Ce repositionnement n’est pas limité au champ institutionnel. Il touche aussi les universités, les médias, les cercles culturels. Le récit séparatiste, autrefois porté par un discours idéologique, se heurte désormais à une lecture plus rigoureuse du droit international. Comme l’a rappelé l’expert péruvien Miguel Ángel Rodríguez Mackay, la « RASD » n’a pas d’existence juridique. Elle est une fiction politique, construite pour servir des intérêts géostratégiques extérieurs à la région.
À Washington, le débat évolue également. En avril 2025, le député républicain Joe Wilson, membre du Comité des affaires étrangères du Congrès américain, a annoncé un projet de loi visant à inscrire le Front Polisario sur la liste des organisations terroristes. Cette initiative, rendue publique après sa rencontre avec le ministre des Affaires étrangères marocain Nasser Bourita, s’inscrit dans une logique plus large : délégitimer les relais d’instabilité régionale et reconnaître la pertinence de la solution d’autonomie.

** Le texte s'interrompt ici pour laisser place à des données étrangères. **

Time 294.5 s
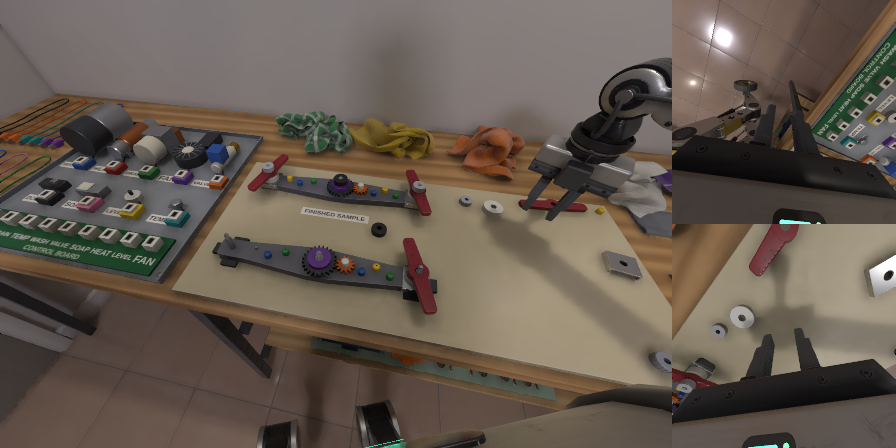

Selon Wilson, « la paix passe par une autonomie réelle sous souveraineté marocaine ». Ce changement de paradigme, soutenu par des éléments concrets sur le terrain, vise aussi à exposer les liens du Polisario avec certains réseaux hostiles, notamment en Afrique australe ou au Moyen-Orient.
Le recul du Polisario sur la scène latino-américaine est désormais manifeste. Il ne s’agit plus d’un simple affaiblissement diplomatique, mais d’un changement structurel. L’Amérique latine, fidèle à ses valeurs de souveraineté, de paix et de légalité, tend à reconnaître la solution marocaine comme la voie la plus réaliste pour sortir d’un conflit prolongé.
Ce réalignement diplomatique trouve un écho au-delà du continent. Le 1er juin 2025, le Royaume-Uni a officiellement apporté son soutien au plan d’autonomie marocain pour le Sahara. Le ministre britannique des Affaires étrangères, David Lammy, a qualifié cette initiative de « base la plus crédible, viable et pragmatique » pour une résolution durable du conflit. Ce changement de position marque la fin de la neutralité historique de Londres sur cette question et aligne le Royaume-Uni avec d’autres membres permanents du Conseil de sécurité de l’ONU, tels que les États-Unis et la France. En 2025, la dynamique est claire. L’axe séparatiste, longtemps soutenu par la diplomatie algérienne, perd de sa cohérence et de son ancrage. Le Maroc, lui, consolide ses alliances sur des bases politiques claires, loin des slogans idéologiques. La reconnaissance de la souveraineté marocaine sur le Sahara s’élargit. Le projet séparatiste s’essouffle. Il ne reste qu’un discours figé, privé d’avenir.